Re: First review of RBD support for primary storage

Posted by Chiradeep Vittal <Ch...@citrix.com>.

I took a first glance at this. Really pleased about this feature. EBS-like
scalable primary storage is within reach!

A few comments:
 1. I see quite a few blocks of code ( > 20 times?) that are like
     if (pool.getType() == StoragePoolType.RBD)
    I realize that there is existing code that does these kinds of checks
as well. To me this can be solved simply by the "chain of responsibility"
pattern: you hand over the operation to a configured chain of handlers.
The first handler (usually) that says it can handle it, terminates the
chain. 
 2. 'user_info' can actually be pushed into the 'storage_pool_details'
table. Generally we avoid modifying existing tables if we can.
 3. Copying a snapshot to secondary storage is desirable: to be consistent
with other storage types, to be able to instantiate new volumes in other
zones (when S3 support is available across the region). I'd like to
understand the blockers here.


On 7/2/12 5:59 AM, "Wido den Hollander" <wi...@widodh.nl> wrote:

>Hi,
>
>On 29-06-12 17:59, Wido den Hollander wrote:
>> Now, the RBD support for primary storage knows limitations:
>>
>> - It only works with KVM
>>
>> - You are NOT able to snapshot RBD volumes. This is due to CloudStack
>> wanting to backup snapshots to the secondary storage and uses 'qemu-img
>> convert' for this. That doesn't work with RBD, but it's also very
>> inefficient.
>>
>> RBD supports native snapshots inside the Ceph cluster. RBD disks also
>> have the potential to reach very large sizes. Disks of 1TB won't be the
>> exception. It would stress your network heavily.

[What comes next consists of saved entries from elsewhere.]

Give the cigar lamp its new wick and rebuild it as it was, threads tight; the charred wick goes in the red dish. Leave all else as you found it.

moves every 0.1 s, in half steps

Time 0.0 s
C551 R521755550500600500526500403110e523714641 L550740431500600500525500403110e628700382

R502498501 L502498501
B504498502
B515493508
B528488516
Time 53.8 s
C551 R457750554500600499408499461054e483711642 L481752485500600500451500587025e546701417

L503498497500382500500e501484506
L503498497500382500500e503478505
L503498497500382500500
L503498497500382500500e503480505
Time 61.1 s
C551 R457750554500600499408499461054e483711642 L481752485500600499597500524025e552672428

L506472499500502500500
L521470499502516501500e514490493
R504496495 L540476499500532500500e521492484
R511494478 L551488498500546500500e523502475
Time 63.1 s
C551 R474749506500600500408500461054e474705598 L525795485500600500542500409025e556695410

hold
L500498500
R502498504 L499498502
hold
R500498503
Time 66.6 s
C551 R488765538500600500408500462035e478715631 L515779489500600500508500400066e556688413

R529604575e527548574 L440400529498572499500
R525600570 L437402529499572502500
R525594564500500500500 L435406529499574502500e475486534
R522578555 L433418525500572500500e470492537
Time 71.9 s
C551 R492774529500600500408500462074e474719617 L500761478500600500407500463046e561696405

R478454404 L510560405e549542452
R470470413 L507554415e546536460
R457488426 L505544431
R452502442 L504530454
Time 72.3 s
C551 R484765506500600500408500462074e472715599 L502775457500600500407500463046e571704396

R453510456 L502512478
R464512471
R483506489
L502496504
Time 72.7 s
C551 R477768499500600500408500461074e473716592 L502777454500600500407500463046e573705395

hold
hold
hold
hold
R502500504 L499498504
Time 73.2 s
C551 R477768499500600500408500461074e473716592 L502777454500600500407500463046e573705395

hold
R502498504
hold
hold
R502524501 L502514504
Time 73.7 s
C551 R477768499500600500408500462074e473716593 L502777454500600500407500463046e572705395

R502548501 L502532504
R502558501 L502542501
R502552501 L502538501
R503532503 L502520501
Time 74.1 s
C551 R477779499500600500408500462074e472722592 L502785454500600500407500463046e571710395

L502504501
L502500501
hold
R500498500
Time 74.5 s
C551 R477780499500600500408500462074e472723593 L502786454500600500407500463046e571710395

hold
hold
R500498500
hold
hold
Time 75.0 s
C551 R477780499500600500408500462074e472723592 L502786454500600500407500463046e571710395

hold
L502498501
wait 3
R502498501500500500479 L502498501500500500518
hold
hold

I'm thinking about
>> implementing "internal snapshots", but that is step #2. For now no
>> snapshots.
>>
>> - You are able create a template from a RBD volume, but creating a new
>> instance with RBD storage from a template is still a hit-and-miss.
>> Working on that one.
>>
>
>I just pushed a fix for creating instances from a template. That should
>work now!
>
>Wido